Abanda Rahman

Personal information
- Full name: Abdul Rahman Abanda
- Date of birth: 24 August 1990 (age 36)
- Place of birth: Kendari, Indonesia
- Height: 1.81 m (5 ft 11 in)
- Position: Centre-back

Team information
- Current team: Gresik United

Youth career
- 2008: PSM Makassar
- 2009: Perseba Bangkalan

Senior career*
- Years: Team / Apps / (Gls)
- 2010–2011: PPSM Magelang / 13 / (3)
- 2012: Madiun Putra / 5 / (0)
- 2012–2013: Persepar Palangkaraya / 19 / (0)
- 2013–2014: PSM Makassar / 17 / (0)
- 2015–2016: Martapura / 4 / (0)
- 2017: Gresik United / 0 / (0)
- 2017: Persik Kediri / 13 / (3)
- 2018: PSPS Riau / 6 / (1)
- 2018: Persis Solo / 7 / (0)
- 2019: Kalteng Putra / 15 / (0)
- 2020–2021: PSIS Semarang / 2 / (0)
- 2021: → Lalenok United / 0 / (0)
- 2021–2022: Bhayangkara / 4 / (0)
- 2022–2023: Madura United / 1 / (0)
- 2023: Bhayangkara / 6 / (0)
- 2024: Sriwijaya / 3 / (0)
- 2025–2026: RANS Nusantara / 14 / (0)
- 2026–: Gresik United / 0 / (0)

= Abdul Rahman Abanda =

Indonesian footballer (born 1990)

Abdul Rahman Abanda (born 24 August 1990), known as Abanda Rahman, is an Indonesian professional footballer who plays as a centre-back for Liga Nusantara club Gresik United.

==Early life==
His popular nickname "Abanda" comes from when he was volunteering at an orphanage in Makassar in 2005 and the children there gave him the nickname.

==Club career==

===Kalteng Putra===
In 2019, Abanda Rahman signed a one-year contract with Indonesian Liga 1 club Kalteng Putra.

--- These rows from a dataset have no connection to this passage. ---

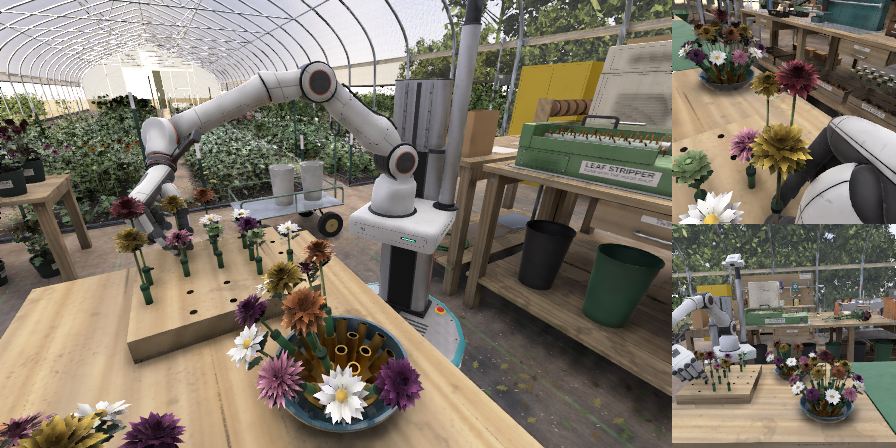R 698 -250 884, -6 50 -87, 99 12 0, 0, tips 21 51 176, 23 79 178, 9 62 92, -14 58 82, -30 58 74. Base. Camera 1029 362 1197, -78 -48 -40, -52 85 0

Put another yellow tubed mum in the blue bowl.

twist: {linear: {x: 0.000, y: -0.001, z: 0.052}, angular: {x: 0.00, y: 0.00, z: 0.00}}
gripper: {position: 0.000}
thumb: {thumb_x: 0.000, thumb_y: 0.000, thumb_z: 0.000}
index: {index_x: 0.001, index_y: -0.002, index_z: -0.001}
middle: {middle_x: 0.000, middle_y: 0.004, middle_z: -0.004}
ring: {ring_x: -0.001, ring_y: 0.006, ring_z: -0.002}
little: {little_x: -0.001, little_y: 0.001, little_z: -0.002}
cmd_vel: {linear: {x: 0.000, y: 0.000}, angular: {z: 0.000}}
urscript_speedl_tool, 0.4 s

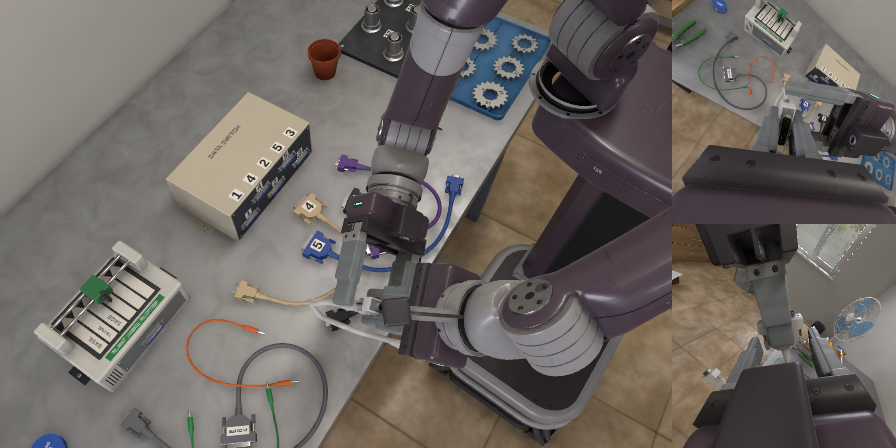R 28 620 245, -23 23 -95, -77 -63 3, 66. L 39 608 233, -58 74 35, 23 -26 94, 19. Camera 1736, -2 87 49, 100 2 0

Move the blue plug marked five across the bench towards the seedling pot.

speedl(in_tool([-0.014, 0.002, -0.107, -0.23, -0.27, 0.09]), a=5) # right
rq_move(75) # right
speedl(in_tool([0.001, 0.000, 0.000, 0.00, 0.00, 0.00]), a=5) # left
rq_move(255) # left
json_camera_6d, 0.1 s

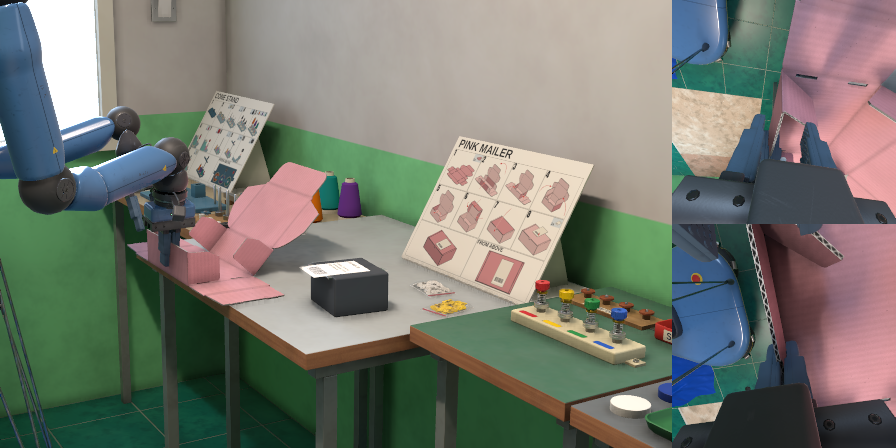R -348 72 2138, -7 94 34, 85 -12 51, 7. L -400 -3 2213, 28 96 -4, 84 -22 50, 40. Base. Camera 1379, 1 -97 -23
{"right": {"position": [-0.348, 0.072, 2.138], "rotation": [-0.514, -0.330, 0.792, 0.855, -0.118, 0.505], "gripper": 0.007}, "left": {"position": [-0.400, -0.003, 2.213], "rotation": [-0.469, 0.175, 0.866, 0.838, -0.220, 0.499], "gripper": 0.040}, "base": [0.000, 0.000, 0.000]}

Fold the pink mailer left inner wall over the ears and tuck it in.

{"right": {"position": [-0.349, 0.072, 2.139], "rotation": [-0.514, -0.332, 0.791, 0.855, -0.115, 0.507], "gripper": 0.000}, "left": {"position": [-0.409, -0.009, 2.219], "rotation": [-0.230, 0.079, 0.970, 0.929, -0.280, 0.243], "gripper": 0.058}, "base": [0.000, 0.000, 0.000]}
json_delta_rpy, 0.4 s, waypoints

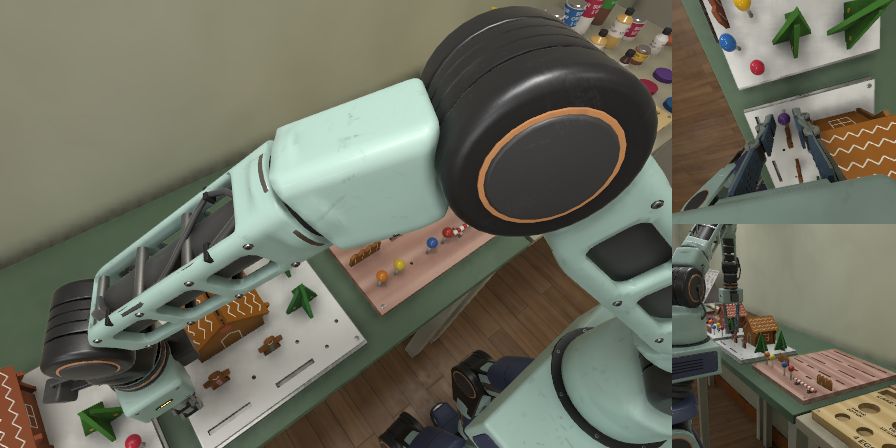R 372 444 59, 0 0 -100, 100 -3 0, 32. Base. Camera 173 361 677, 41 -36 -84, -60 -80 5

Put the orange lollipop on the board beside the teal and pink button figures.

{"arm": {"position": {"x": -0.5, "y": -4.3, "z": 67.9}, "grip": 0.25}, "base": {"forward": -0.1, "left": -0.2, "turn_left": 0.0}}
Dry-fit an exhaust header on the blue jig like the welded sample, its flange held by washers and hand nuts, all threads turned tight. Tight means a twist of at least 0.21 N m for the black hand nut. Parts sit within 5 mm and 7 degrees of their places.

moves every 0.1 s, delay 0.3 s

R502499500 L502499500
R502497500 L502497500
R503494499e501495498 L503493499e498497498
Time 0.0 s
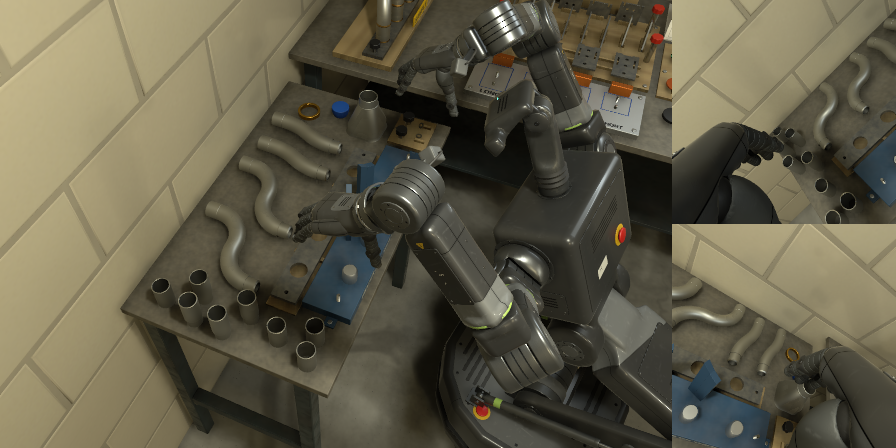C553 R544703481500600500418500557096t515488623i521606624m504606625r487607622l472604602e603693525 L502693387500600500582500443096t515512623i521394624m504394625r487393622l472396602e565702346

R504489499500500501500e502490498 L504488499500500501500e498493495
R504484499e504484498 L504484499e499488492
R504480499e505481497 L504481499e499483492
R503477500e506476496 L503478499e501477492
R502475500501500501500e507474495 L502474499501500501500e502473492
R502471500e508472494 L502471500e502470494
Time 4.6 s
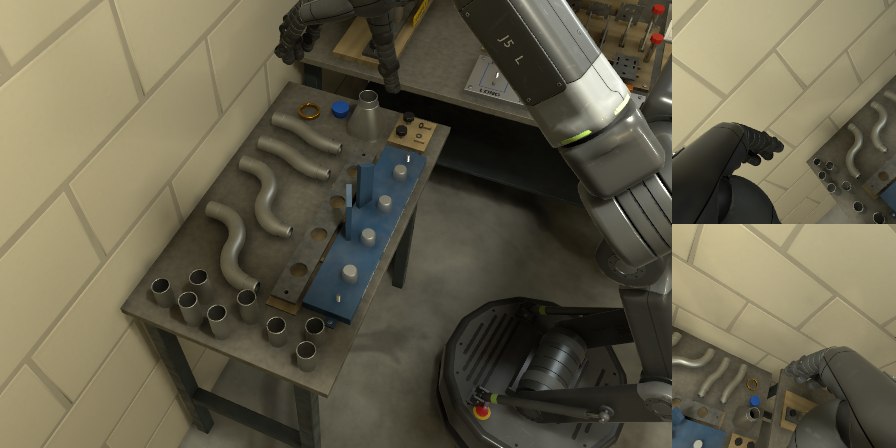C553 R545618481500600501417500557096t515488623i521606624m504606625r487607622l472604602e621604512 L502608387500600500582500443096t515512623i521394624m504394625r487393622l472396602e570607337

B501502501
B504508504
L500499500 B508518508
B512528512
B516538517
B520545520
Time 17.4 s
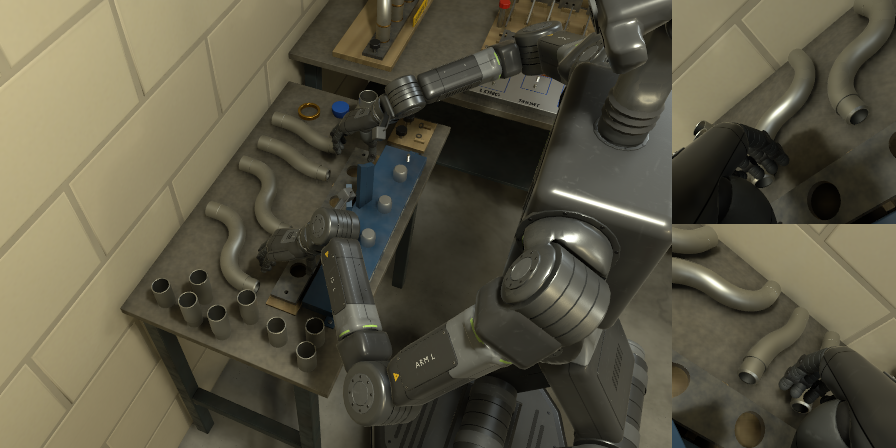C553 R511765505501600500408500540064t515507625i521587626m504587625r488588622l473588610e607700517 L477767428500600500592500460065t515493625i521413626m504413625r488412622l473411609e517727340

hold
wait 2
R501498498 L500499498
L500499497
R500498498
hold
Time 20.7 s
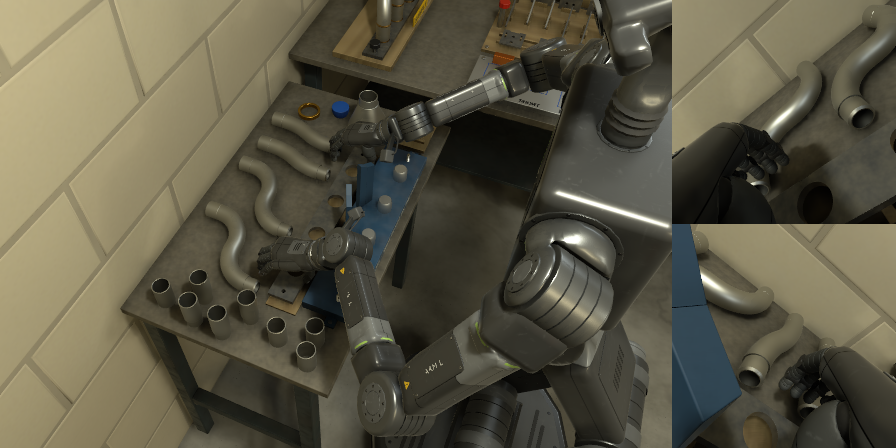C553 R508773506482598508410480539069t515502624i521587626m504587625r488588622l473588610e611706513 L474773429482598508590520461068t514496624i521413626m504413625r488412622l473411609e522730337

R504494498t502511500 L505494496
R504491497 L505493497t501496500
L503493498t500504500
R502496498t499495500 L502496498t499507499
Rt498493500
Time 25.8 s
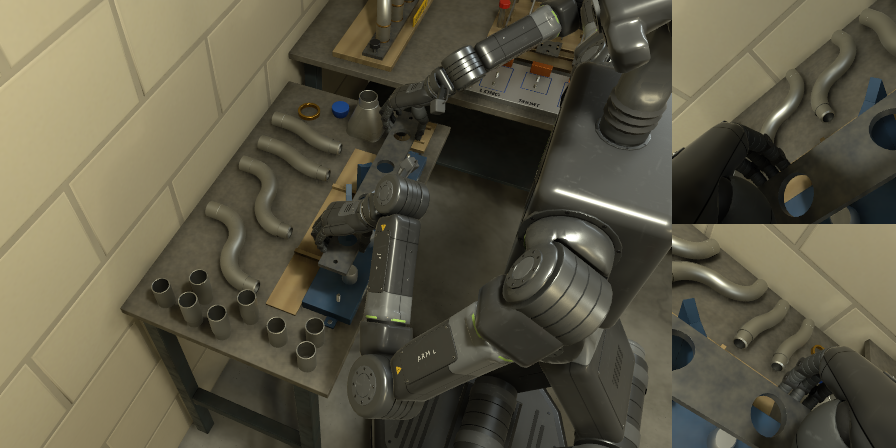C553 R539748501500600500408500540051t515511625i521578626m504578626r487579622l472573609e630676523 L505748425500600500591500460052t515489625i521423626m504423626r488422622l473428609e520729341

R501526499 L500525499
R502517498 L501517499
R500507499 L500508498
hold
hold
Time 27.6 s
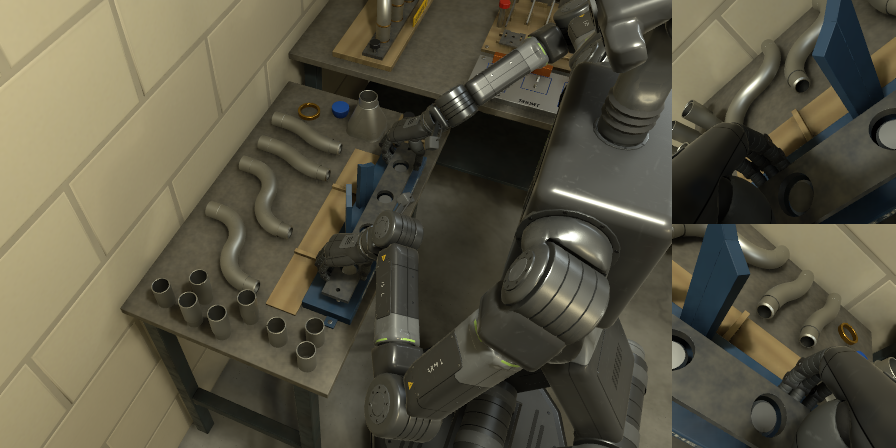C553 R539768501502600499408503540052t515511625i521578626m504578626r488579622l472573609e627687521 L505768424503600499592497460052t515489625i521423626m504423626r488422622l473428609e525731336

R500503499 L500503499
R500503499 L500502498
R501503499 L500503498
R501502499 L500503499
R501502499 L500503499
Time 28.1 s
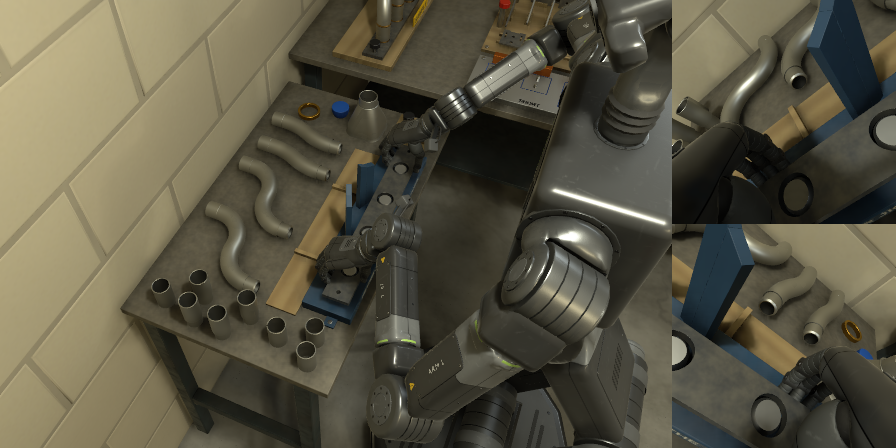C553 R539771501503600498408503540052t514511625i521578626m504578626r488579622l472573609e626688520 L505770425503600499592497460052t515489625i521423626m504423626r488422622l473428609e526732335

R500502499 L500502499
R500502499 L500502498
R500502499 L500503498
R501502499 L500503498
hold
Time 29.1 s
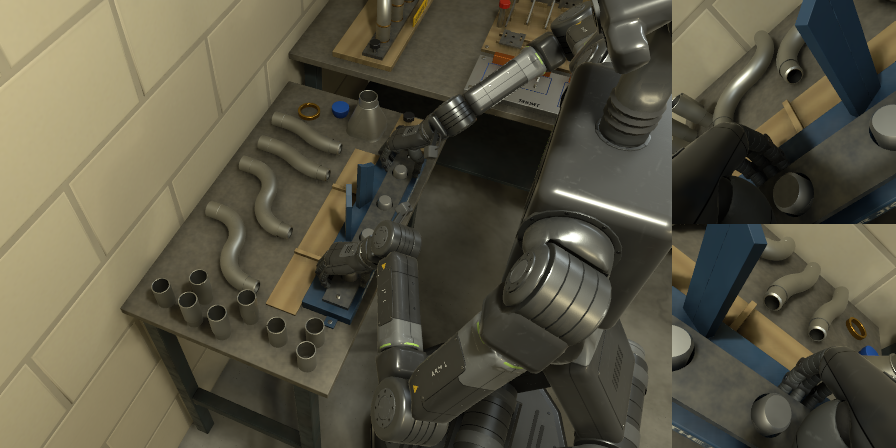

He made his league debut on 26 July 2019 in a match against TIRA-Persikabo at the Pakansari Stadium, Cibinong.

===PSIS Semarang===
He was signed for PSIS Semarang to play in Liga 1 in the 2020 season. This season was suspended on 27 March 2020 due to the COVID-19 pandemic. The season was abandoned and was declared void on 20 January 2021.

===Lalenok United===
In January 2021, PSIS Semarang announce Rahman was loaned to Lalenok United. He was recruited to ahead of the Liga Futebol Timor-Leste competition and the AFC Cup play-offs. However, because the competition did not run, the PSIS Semarang withdrew Abanda Rahman.

===Bhayangkara FC===
In 2021, Abanda Rahman signed a contract with Indonesian Liga 1 club Bhayangkara. He made his league debut on 6 December 2021 in a match against Persela Lamongan at the Maguwoharjo Stadium, Sleman.

===Madura United===
Abanda was signed for Madura United to play in Liga 1 in the 2022–23 season. He made his league debut on 20 December 2022 in a match against Arema at the Sultan Agung Stadium, Bantul.

===Bhayangkara FC===
In 2023, Abanda Rahman return to Indonesian Liga 1 club Bhayangkara.